Previous: 8.3 Direct I/O with Files
Up: 8.3 Direct I/O with Files
Next: 8.3.2 Formatted I/O
Previous Page: 8.3 Direct I/O with Files
Next Page: 8.3.2 Formatted I/O

8.3.1 Character I/O

We have written programs for processing characters using the routines getchar() and putchar() which read or write single characters from or to the standard input or output. The standard library provides additional, more general, routines which read or write single characters from or to any file (including stdin or stdout). We will illustrate the use of these routines with two short examples.

Our next task is to read text input from a non-standard input file and compute the frequency of occurrence of each digit in the text:

FREQ: Read input from a specified text file and calculate the frequency of occurrence of each digit in the file.

Our task calls for us to read textual data from an input file. In order for the program to be able to read from a file, the file must be identified to the program. This process is called opening the file. Likewise, when our use of the data in a file is complete, the file should be closed. Opening a file informs the program where data is to be read from, and initializes a system data structure which keeps track of how far reading has progressed in the file (along with other information needed by the operating system). Most files in C programs are treated as a stream of characters by the library routines that access them, and so, an open file is sometimes also referred to as a stream. Closing a file relinquishes all use of the file from the program back to the operating system.
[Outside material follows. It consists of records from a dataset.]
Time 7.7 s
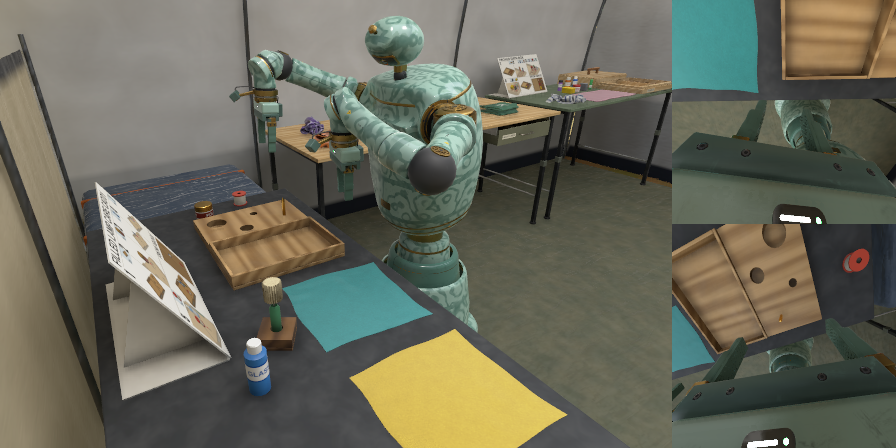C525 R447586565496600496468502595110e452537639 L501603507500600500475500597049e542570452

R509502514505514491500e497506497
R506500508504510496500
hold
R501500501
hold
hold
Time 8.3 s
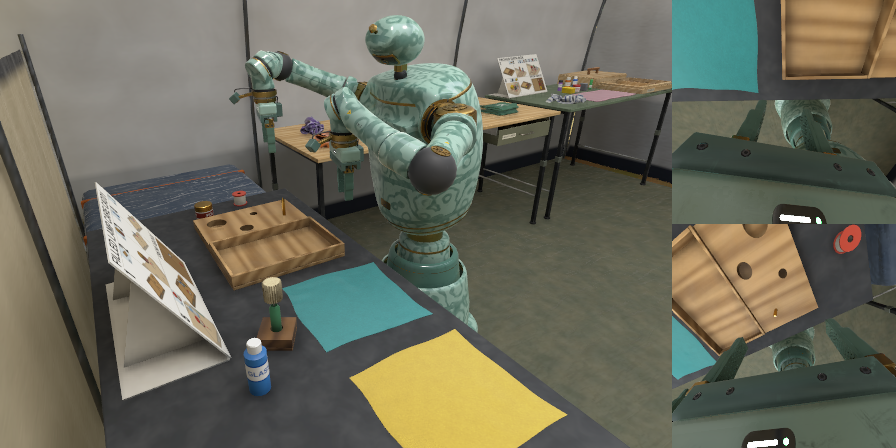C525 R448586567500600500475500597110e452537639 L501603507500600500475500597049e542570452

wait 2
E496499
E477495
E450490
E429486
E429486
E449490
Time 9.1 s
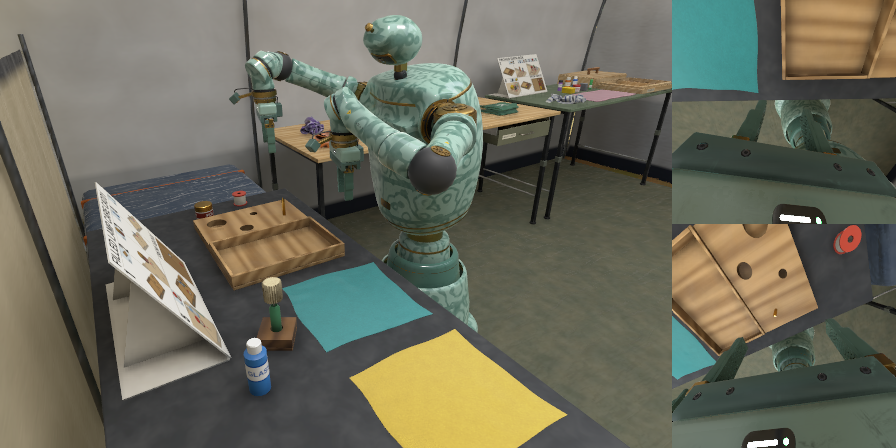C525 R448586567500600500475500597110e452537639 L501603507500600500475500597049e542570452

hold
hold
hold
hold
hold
When a file is opened, the input starts at the beginning of the file and continues until the end of file is reached. The standard files, stdin and stdout, behave the same way, but they are opened automatically at the beginning of the program. They cannot be re-opened and should not normally be closed.

We can now write an algorithm for our task of counting frequency of occurrence of digits in a file (or stream). We will use an array, digit_freq[] to store the frequency of each digit. For each character, ch read, if ch is a digit symbol, then ch - '0' is the numeric equivalent of that digit and we will use digit_freq[ch - '0'] to store the frequency of the digit. That is, digit_freq[0] will store frequency of digit character '0', digit_freq[1] will store frequency for '1', and so on. Here is the algorithm:

initialize array digit_freq[] to zero
    open input file
    while NOT EOF, read a character from input file stream
         if a character ch is a digit
              increment digit_freq[ch - '0']
    print results to standard output
    close input file
We begin by initializing the array, digit_freq[] to zero and each time a digit character is encountered, an appropriate frequency is incremented. The program implementation is shown in Figure 8.6 and assumes that the file to be read is named test.doc.
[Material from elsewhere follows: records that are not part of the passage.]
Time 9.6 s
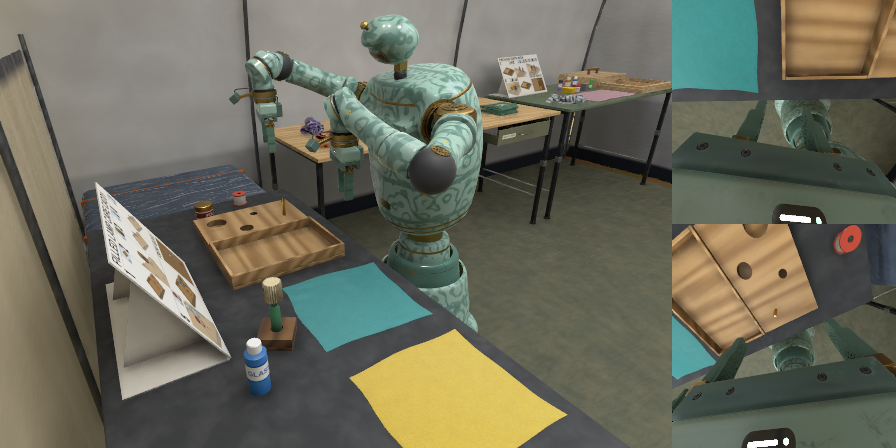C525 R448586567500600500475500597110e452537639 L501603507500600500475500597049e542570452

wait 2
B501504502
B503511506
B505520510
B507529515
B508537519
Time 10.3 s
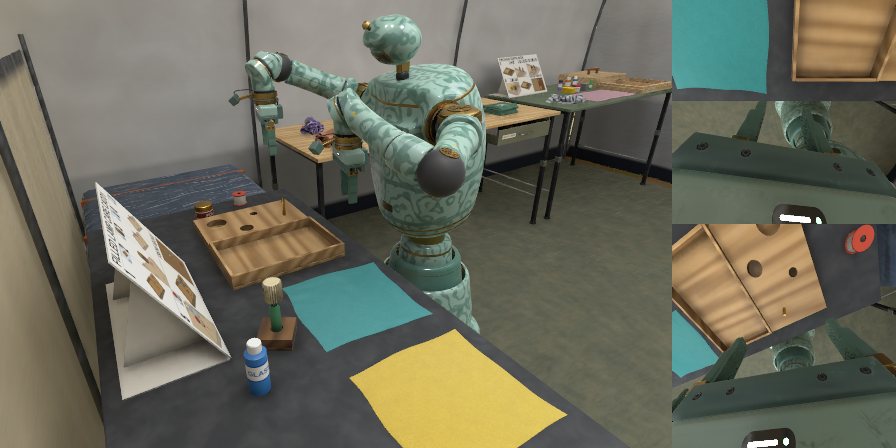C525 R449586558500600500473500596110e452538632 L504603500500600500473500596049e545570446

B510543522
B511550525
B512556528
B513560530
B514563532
The input file, test.doc consists of a single line shown below:

245  87  129  45  28
Sample Session:

Let us first give a summary explanation. In the declaration section of the function, main, a file pointer variable, fin, is declared to be of type FILE *. The type FILE is defined using a typedef in < stdio.h> as a special data structure containing the information about a file need to access it. After the array, digit_freq[], is initialized to zero, the file, test.doc, is opened using the standard library function, fopen():

fin = fopen("test.doc", "r");
The function, fopen(), takes two arguments: a string which gives the name of the physical file, and a second string which specifies the mode ( "r" (for read) indicates an input file). If the file can be opened, fopen() returns a file pointer which can be used to access the corresponding stream. If the file cannot be opened, fopen() returns a NULL pointer, so the program tests if the returned value of the file pointer, fin, is NULL and, if so, terminates the program after a message is printed. If the file opened (i.e. fin is not NULL), then fin can be thought of as a ``handle'' on the file which is passed to an appropriate I/O routine to access the data. In our case, a character is read from the stream using the standard library function, getc():
ch = getc(fin)
The function, getc(), reads a character from the stream accessed by the file pointer, fin. It returns the value of character read if successful, and EOF otherwise. In the program, each character read is examined to see if it is a digit; if it is, the count for that digit is incremented. Once the end of input file is reached, the file is closed with the statement:
fclose(fin);
Finally, the program prints the results accumulated in the array.

Let us now examine some details. When a file is opened, it is associated with a file buffer that serves as the interface between the physical file and the program. A program reads or writes a stream of characters from or to a file buffer. A file stream (buffer) pointer must be maintained to mark the next position in the file buffer. This information is stored in the data structure, of type FILE, pointed to by the file pointer. Once a physical file is opened, i.e. associated with a file buffer, and a file pointer is initialized, a program uses only the file pointer.

The derived data type, FILE, is defined in < stdio.h> using a typedef statement, and contains information about a file, such as the location of a file buffer, the current position in the buffer, file mode (read, write, append), whether errors have occurred, and whether an end of file has occurred. Users need not know the details of this data structure, instead, it is used to define pointer variables to a FILE type data item to be accessed by the library functions. For example,

FILE *fin, *fout;
declares two file pointer variables, fin and fout. It is now possible to associate these FILE pointers with desired physical files. We use the terms stream and file pointer interchangeably with FILE pointer. Standard files are always open and standard file pointer variables are available to all programs. They are named stdin, stdout, and stderr.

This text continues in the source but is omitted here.